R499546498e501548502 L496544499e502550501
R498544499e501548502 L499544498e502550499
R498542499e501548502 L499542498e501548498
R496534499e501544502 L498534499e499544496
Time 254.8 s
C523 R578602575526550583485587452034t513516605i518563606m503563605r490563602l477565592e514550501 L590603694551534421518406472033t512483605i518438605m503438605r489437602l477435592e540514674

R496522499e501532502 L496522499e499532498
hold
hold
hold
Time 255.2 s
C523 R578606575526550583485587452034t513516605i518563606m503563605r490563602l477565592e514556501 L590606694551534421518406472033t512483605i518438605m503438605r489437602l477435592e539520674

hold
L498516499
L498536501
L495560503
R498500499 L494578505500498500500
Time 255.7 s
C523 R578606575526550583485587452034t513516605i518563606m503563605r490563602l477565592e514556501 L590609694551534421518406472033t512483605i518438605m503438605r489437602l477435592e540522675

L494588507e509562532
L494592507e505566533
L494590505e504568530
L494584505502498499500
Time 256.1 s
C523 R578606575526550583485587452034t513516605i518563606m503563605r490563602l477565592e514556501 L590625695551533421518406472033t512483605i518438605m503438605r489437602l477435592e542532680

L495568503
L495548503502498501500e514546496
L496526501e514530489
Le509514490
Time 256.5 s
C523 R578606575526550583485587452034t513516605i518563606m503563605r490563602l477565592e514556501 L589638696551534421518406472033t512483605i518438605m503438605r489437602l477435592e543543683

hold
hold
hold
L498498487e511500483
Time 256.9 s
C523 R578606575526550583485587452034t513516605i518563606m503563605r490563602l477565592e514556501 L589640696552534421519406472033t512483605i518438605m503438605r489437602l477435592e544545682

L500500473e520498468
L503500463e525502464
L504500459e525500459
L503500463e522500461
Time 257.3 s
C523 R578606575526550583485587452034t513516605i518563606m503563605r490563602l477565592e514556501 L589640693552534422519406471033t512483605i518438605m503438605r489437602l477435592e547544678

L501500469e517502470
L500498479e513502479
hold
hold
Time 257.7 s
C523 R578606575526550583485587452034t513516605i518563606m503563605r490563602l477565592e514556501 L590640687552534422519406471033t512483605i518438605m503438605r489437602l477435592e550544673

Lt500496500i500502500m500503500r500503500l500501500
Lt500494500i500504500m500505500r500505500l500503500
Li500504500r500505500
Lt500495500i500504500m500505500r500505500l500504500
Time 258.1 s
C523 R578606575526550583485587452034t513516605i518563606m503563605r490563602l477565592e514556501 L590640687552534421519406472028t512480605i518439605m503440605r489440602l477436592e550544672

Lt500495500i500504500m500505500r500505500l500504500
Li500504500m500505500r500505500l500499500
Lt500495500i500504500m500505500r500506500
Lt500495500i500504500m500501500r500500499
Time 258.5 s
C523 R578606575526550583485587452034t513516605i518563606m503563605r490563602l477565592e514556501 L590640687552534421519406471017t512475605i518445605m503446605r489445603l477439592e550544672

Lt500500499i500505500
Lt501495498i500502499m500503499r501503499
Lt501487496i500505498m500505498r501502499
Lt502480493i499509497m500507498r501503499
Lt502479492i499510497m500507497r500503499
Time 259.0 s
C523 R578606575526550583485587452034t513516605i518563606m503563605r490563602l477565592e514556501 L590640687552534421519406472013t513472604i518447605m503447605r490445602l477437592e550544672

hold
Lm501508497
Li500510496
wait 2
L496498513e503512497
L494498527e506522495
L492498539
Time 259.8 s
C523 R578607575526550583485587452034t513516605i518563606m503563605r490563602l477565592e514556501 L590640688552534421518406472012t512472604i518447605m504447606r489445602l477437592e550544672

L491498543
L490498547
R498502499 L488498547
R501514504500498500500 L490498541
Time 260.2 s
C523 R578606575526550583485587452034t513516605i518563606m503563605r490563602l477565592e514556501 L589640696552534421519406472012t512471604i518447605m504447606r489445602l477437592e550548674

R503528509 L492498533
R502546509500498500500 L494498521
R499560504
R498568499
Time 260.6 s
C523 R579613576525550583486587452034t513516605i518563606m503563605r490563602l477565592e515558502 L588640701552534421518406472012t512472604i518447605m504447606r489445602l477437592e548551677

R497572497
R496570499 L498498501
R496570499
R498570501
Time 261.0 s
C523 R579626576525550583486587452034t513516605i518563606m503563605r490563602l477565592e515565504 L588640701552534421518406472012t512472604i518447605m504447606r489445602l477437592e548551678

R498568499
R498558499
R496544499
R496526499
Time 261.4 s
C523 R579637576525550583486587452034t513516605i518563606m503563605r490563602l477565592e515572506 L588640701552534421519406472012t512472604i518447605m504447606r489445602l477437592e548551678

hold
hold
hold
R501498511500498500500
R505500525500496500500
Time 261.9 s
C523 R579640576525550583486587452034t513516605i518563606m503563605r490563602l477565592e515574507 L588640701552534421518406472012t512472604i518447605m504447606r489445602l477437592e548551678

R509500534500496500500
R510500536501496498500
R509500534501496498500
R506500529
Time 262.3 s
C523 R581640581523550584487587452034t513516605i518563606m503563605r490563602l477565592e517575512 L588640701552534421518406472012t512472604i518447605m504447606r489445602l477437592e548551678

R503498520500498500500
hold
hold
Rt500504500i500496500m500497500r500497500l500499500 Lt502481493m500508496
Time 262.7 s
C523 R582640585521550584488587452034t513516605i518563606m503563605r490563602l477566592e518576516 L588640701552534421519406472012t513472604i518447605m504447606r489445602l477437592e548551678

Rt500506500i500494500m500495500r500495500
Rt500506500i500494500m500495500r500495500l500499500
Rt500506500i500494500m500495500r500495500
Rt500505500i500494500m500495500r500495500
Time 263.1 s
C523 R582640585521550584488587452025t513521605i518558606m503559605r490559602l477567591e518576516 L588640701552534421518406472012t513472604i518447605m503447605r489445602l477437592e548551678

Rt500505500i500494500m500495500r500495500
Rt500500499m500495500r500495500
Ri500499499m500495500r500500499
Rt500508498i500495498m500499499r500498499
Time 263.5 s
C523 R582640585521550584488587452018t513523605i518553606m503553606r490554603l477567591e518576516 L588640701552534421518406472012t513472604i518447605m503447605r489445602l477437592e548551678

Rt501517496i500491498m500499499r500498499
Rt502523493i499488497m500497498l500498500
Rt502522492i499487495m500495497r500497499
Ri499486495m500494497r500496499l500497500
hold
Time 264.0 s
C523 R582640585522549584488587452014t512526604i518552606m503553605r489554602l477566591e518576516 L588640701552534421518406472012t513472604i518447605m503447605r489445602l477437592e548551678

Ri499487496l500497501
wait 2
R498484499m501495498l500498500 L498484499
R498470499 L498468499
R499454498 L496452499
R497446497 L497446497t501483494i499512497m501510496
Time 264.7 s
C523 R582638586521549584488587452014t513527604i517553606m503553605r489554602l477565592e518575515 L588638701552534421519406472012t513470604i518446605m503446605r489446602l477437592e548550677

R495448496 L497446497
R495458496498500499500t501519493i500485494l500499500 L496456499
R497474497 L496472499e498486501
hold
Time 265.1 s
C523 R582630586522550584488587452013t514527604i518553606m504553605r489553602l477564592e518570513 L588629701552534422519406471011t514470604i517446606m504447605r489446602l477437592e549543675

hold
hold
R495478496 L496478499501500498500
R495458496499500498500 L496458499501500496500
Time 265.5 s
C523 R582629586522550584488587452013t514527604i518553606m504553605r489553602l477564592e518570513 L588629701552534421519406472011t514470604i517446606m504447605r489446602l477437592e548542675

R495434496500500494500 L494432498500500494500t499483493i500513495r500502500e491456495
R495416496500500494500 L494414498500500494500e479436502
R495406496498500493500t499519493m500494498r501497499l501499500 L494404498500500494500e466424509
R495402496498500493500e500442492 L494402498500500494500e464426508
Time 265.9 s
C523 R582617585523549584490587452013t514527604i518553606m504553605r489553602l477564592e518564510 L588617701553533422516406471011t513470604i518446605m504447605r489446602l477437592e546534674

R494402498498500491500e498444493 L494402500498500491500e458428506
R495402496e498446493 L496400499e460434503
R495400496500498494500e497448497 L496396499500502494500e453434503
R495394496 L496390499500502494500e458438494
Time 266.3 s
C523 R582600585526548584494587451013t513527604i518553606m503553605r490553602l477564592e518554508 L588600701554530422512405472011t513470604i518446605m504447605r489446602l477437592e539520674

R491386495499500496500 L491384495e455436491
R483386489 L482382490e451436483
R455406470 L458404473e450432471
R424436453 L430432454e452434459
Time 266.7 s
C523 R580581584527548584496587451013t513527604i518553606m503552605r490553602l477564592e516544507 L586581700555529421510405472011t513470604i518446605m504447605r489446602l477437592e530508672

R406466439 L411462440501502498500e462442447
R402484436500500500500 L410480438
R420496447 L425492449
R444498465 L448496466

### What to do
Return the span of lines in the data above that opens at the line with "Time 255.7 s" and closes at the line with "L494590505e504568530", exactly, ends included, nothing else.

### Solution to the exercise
Time 255.7 s
C523 R578606575526550583485587452034t513516605i518563606m503563605r490563602l477565592e514556501 L590609694551534421518406472033t512483605i518438605m503438605r489437602l477435592e540522675

L494588507e509562532
L494592507e505566533
L494590505e504568530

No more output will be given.